In the issued OA1, the examiner held that, the person skilled in chemistry could hardly predict whether there exist polypeptides of other kinds which are also in a position to solve the technical problem of the present application and achieve the same technical effect, besides the polypeptides of SEQ ID NO.: 1 disclosed in the description. For this matter, we held a different opinion and suggested that the applicant could make some arguments based on the disclosure of the polypeptide sequences SEQ ID NOs: 1-13 and 17 in the description, without amendments, in an attempt to pursue a broad scope. The applicant accepted our suggestions.
When responding to OA1, we argued according to the applicant's instruction that, since a number of heparin binding domain sequences such as SEQ ID NO: 1-13 and 17 are disclosed in the description, the skilled person is provided with adequate information to predict that all the polypeptides having a heparin-binding domain could be used to solve the technical problem of the present application and achieve the same technical effect.
(2) In OA2 and a subsequent OA3, the examiner still believed that claim 1 covers a too large scope, and he hoped us to define the polypeptide sequence in claim 1 to be the specific sequence SEQ ID NO: 1 which is validated in the description.

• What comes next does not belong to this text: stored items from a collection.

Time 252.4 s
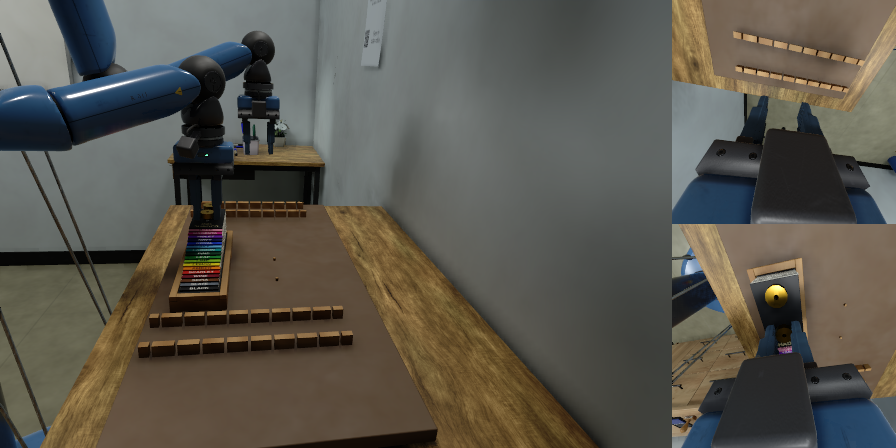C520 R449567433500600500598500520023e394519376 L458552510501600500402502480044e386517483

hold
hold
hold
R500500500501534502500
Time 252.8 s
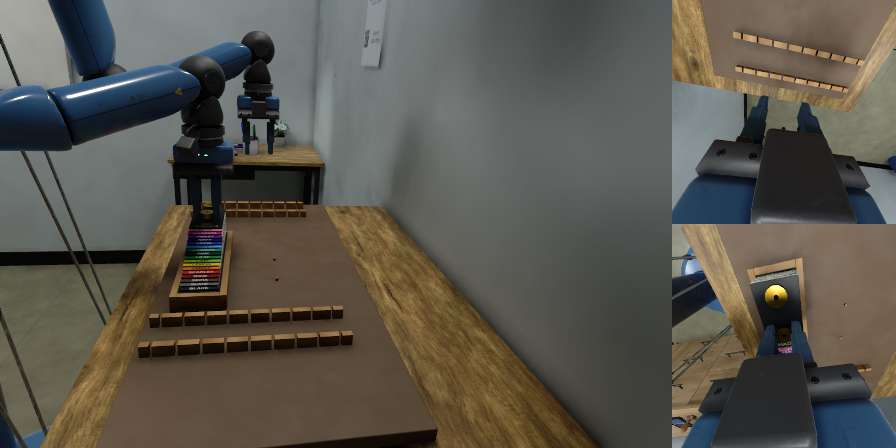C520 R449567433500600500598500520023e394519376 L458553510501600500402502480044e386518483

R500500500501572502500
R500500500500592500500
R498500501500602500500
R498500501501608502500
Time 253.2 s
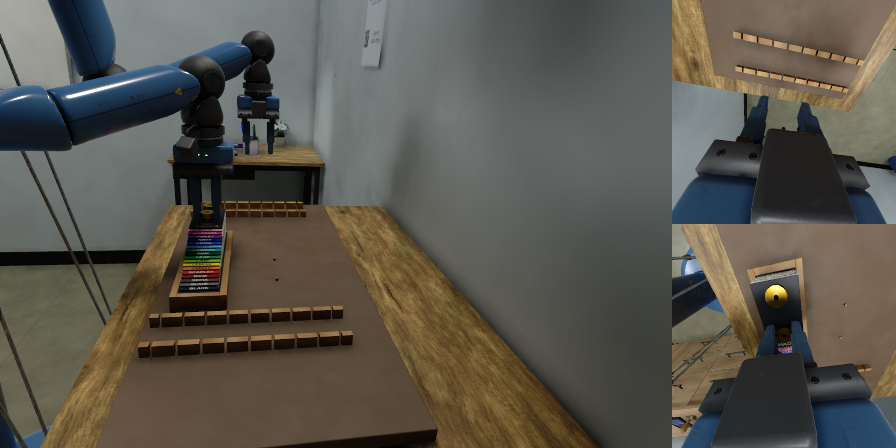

It is obvious that such an amendment would unduly narrow the protection scope of the present application. As above mentioned, the purpose of the present invention is not to effectuate a particular function of the protein encoded by the specific amino acid sequence. Rather, the invention is to utilize the binding property of the polypeptide with glycosaminoglycans, and the binding property is just derived from the heparin-binding domain comprised in the polypeptide. The description has already proved that SEQ ID NO: 1 is a heparin-binding domain, and adding one or more additional amino acid residues would actually not affect the binding property thereof with glycosaminoglycans. This point would easily occur to the skilled person. When responding to OA2, based on the disclosure of the description, the polypeptide in claim 1 was defined as being or comprising SEQ ID NO: 1, and some extended arguments were made. When responding to OA3, the polypeptide in claim 1 was further defined as consisting of the amino acid sequence SEQ ID NO: 1 and optionally one or more additional amino acids at one or each of the N- and C- terminal ends wherein the number of such additional amino acids is 1-20. The above amendments were made in an attempt to pursue a relatively broader scope.

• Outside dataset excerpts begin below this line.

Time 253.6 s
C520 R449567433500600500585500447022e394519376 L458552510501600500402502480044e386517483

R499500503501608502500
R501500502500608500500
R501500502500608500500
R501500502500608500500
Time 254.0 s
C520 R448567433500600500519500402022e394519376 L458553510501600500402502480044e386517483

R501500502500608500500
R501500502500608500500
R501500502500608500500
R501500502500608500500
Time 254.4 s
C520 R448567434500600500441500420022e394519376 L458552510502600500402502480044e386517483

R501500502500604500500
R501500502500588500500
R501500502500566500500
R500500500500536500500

(3) Although such amendments were submitted, the examiner still believed that the presence of additional amino acid on one or both end(s) of specific amino acid sequence would affect the resultant function thereof, and thus the examiner rejected the application with a holding that claims lack supporting from the description.
When reporting the Decision of Rejection, we provided a suggestion, i.e., some prior art documents which prove that the addition of a short amino acid sequence on one end or both ends of a specific amino acid sequence would not affect the exposure of the specific amino acid sequence, and would not hinder it from binding with a target substance.
Recently, in the request for re-examination, the applicant accepted our suggestion, and instructed us to specifically define the polypeptide in claim 1 as consisting of the amino acid sequence SEQ ID NO: 1 and optionally one or more additional amino acids at one or each of the N- and C- terminal ends wherein the number of such additional amino acids is 1-5. In order to strengthen our arguments, a prior art document was submitted to support our view point that the addition of only 1-5 amino acid residues on the end(s) of a polypeptide chain would not affect the exposure of the core polypeptide chain.